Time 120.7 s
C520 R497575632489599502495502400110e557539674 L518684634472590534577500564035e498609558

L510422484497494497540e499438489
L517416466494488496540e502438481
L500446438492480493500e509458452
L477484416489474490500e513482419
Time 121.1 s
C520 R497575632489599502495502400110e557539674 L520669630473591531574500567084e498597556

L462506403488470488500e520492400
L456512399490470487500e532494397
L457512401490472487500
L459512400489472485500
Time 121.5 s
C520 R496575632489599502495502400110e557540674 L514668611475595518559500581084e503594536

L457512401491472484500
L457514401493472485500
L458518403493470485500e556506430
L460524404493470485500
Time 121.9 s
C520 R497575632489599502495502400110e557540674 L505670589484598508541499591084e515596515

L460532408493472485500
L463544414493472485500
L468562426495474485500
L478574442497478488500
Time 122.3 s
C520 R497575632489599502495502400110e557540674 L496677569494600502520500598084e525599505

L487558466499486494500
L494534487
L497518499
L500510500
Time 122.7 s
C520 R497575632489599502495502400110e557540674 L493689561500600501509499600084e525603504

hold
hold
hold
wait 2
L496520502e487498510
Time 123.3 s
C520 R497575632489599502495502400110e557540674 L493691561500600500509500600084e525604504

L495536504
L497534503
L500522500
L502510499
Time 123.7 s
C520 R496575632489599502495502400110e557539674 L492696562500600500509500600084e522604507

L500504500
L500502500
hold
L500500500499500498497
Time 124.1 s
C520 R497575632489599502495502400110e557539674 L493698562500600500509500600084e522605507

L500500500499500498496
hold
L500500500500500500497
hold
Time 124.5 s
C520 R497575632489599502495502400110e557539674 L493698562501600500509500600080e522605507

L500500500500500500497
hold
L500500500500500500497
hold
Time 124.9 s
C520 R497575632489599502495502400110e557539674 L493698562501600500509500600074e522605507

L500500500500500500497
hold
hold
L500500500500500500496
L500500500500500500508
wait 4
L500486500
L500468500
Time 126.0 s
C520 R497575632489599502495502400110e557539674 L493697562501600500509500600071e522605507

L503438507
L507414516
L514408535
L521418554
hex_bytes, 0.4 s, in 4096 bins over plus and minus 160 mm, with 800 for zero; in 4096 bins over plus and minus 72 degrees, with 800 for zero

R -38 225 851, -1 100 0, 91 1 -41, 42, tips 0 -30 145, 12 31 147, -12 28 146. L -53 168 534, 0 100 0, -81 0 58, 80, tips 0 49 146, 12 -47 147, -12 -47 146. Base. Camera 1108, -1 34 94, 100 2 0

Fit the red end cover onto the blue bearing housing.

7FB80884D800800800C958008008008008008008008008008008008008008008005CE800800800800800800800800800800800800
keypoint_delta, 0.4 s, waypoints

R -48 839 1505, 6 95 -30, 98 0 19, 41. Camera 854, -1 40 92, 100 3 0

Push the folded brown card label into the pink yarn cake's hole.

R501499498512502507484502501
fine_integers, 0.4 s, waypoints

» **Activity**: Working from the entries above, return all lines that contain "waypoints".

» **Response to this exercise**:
keypoint_delta, 0.4 s, waypoints
fine_integers, 0.4 s, waypoints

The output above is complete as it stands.